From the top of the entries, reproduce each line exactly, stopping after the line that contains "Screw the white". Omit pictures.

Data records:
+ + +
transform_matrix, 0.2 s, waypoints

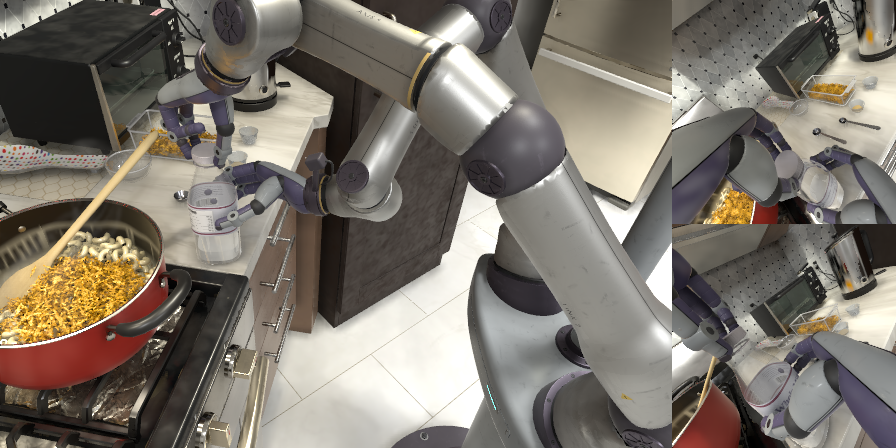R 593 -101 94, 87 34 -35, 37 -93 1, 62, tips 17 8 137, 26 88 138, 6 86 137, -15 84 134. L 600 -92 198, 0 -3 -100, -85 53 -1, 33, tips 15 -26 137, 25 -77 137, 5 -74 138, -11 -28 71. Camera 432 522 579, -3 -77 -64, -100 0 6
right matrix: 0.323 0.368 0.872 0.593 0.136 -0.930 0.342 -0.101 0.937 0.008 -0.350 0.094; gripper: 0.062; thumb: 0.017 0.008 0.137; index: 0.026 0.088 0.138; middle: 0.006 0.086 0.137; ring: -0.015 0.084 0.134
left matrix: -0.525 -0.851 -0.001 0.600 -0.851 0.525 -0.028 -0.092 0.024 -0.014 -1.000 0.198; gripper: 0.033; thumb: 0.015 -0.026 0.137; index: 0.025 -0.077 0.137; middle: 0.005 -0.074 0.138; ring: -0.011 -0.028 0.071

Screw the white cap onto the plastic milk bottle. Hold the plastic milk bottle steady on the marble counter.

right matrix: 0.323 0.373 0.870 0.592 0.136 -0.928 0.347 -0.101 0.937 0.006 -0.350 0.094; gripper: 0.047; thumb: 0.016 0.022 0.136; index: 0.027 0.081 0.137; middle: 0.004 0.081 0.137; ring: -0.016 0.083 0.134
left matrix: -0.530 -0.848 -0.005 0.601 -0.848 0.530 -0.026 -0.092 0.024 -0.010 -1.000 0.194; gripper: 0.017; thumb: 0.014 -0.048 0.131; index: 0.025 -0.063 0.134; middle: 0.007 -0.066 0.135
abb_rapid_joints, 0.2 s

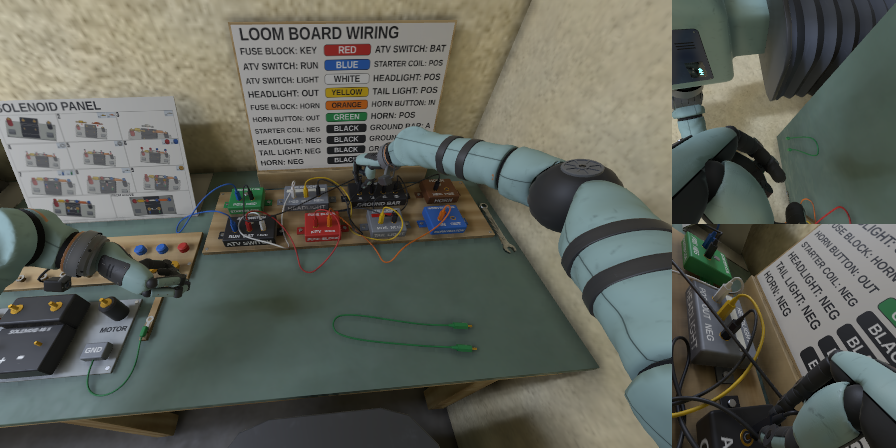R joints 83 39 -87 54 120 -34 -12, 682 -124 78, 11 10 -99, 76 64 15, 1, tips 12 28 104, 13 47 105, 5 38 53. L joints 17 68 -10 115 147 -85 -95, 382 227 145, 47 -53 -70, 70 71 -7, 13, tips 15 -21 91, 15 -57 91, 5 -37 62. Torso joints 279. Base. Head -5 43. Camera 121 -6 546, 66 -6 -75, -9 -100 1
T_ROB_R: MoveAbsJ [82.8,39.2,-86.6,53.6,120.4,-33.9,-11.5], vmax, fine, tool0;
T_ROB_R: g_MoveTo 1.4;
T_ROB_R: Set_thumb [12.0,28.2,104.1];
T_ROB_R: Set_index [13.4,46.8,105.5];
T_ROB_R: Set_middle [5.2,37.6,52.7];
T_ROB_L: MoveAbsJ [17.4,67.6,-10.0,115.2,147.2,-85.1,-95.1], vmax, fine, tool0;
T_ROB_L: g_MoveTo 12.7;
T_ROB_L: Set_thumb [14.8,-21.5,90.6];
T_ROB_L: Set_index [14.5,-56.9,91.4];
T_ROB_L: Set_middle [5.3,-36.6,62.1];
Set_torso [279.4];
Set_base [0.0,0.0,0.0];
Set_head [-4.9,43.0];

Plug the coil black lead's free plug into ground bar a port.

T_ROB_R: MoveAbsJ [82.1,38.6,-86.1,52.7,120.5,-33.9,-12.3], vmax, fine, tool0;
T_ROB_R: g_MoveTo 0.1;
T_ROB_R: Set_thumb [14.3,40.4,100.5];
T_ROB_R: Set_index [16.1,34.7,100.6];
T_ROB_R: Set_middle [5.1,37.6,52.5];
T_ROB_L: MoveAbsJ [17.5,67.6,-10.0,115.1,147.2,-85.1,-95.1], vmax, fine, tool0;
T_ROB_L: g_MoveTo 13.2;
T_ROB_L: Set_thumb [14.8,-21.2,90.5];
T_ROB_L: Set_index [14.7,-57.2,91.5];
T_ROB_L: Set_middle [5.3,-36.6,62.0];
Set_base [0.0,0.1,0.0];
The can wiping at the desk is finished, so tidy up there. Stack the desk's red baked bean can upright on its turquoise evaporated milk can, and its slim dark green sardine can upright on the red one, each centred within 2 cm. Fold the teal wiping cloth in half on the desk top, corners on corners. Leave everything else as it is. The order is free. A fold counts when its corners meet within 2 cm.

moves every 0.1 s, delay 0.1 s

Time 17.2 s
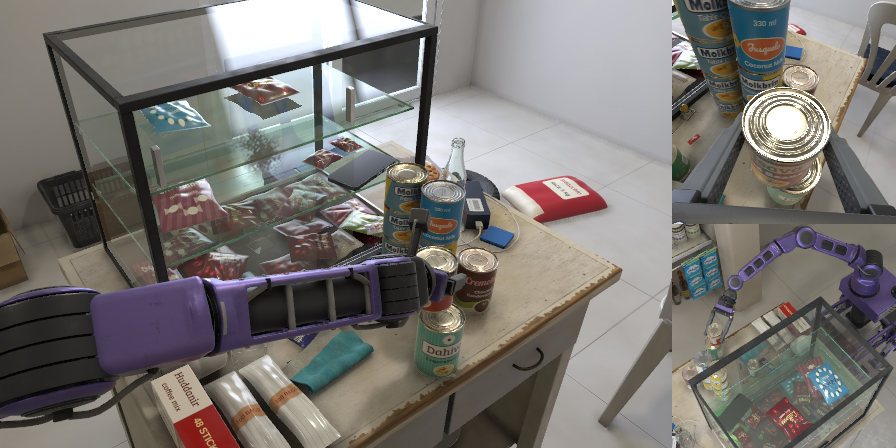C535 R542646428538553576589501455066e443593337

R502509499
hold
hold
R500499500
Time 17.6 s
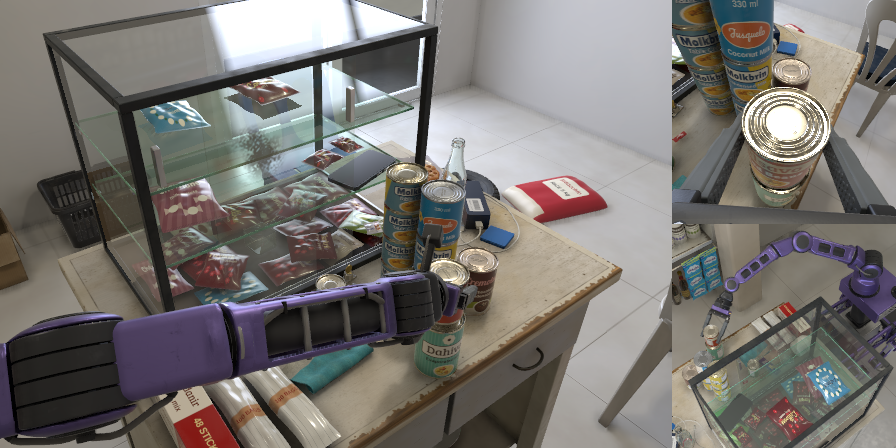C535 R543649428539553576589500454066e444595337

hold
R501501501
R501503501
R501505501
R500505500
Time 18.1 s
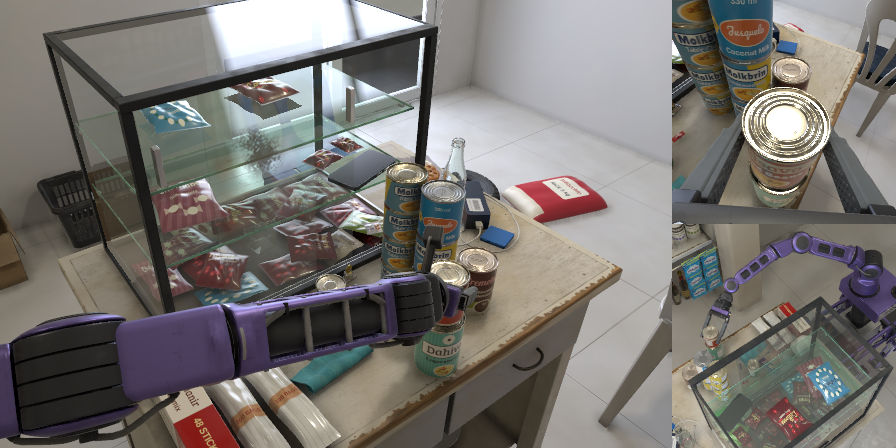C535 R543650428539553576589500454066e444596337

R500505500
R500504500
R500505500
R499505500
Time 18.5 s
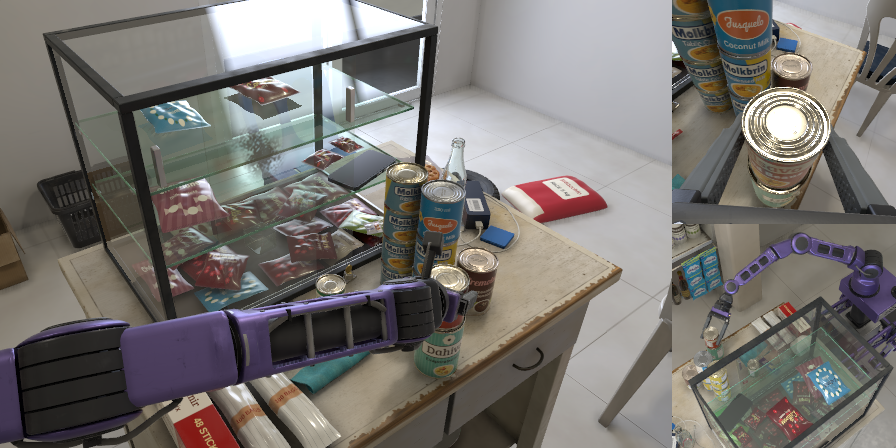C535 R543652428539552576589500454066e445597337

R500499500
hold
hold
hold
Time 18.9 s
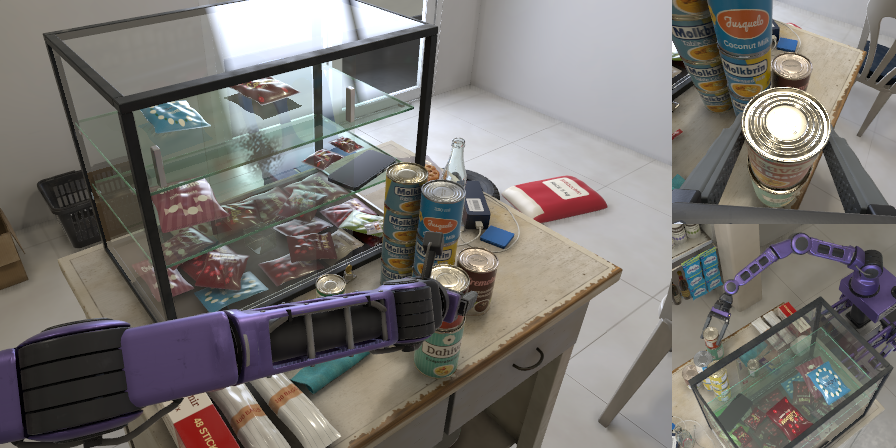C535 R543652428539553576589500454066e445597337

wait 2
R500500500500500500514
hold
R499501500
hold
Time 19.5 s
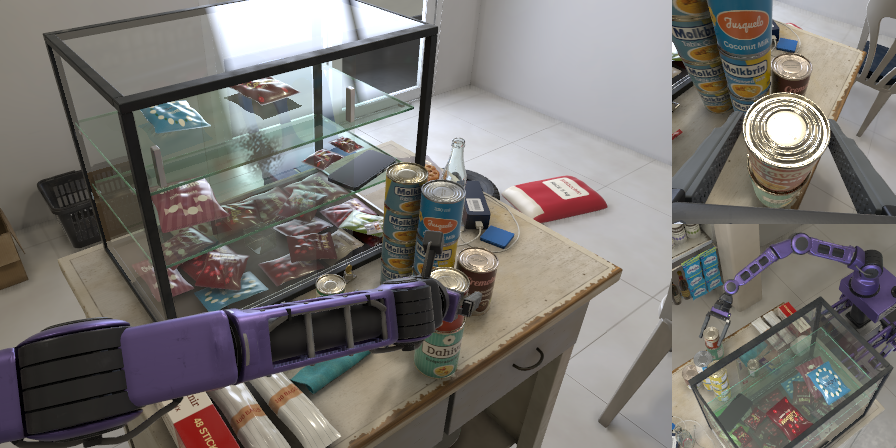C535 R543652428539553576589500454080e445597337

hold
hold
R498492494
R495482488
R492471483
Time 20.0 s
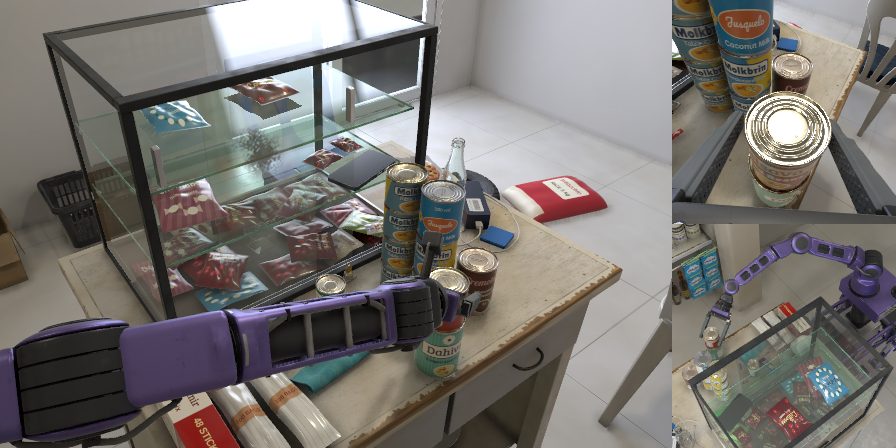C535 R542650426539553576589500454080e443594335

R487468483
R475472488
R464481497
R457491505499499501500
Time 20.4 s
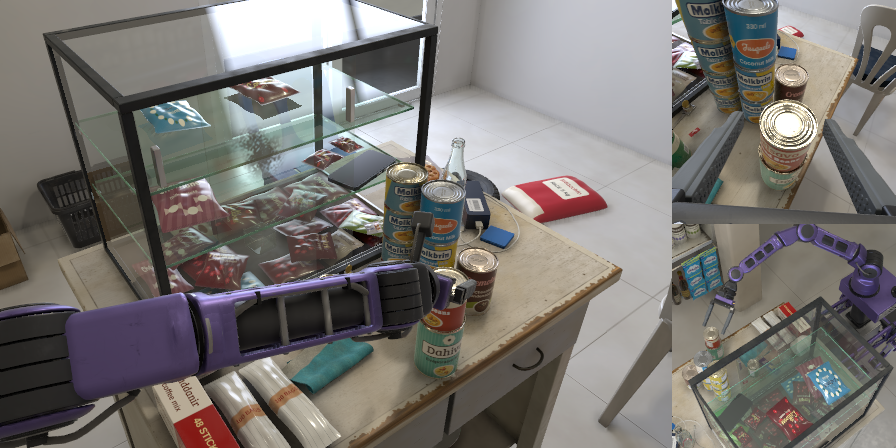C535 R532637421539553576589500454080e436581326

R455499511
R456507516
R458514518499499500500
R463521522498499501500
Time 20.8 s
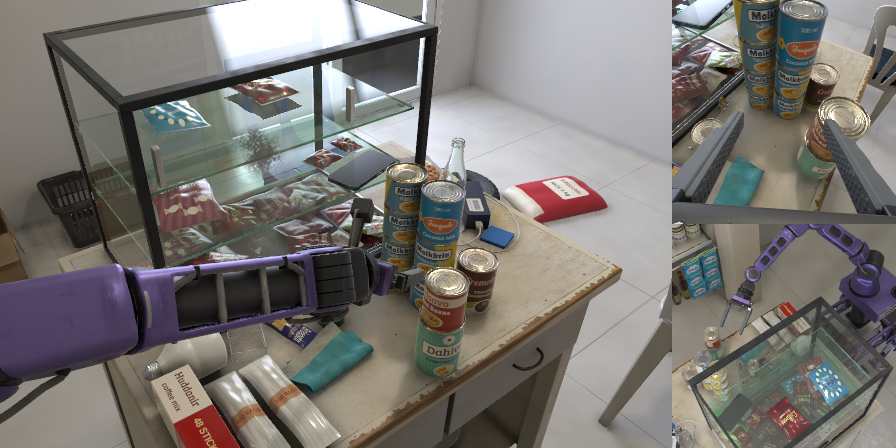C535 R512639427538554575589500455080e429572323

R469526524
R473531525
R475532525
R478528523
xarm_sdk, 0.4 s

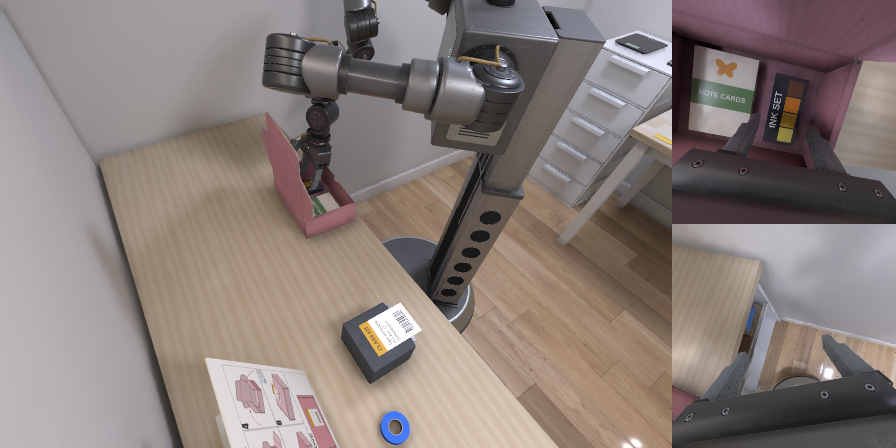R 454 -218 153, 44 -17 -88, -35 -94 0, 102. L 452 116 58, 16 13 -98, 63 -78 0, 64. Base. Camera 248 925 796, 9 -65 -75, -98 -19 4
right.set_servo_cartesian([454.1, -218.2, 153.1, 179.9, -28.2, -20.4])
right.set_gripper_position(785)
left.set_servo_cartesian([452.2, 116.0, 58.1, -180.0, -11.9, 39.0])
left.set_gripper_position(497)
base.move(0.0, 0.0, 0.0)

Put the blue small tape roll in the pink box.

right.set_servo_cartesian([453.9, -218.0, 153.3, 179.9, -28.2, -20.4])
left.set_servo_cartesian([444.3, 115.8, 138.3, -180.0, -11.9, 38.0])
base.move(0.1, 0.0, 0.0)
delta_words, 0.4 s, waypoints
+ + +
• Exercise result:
transform_matrix, 0.2 s, waypoints

R 593 -101 94, 87 34 -35, 37 -93 1, 62, tips 17 8 137, 26 88 138, 6 86 137, -15 84 134. L 600 -92 198, 0 -3 -100, -85 53 -1, 33, tips 15 -26 137, 25 -77 137, 5 -74 138, -11 -28 71. Camera 432 522 579, -3 -77 -64, -100 0 6
right matrix: 0.323 0.368 0.872 0.593 0.136 -0.930 0.342 -0.101 0.937 0.008 -0.350 0.094; gripper: 0.062; thumb: 0.017 0.008 0.137; index: 0.026 0.088 0.138; middle: 0.006 0.086 0.137; ring: -0.015 0.084 0.134
left matrix: -0.525 -0.851 -0.001 0.600 -0.851 0.525 -0.028 -0.092 0.024 -0.014 -1.000 0.198; gripper: 0.033; thumb: 0.015 -0.026 0.137; index: 0.025 -0.077 0.137; middle: 0.005 -0.074 0.138; ring: -0.011 -0.028 0.071

Screw the white cap onto the plastic milk bottle. Hold the plastic milk bottle steady on the marble counter.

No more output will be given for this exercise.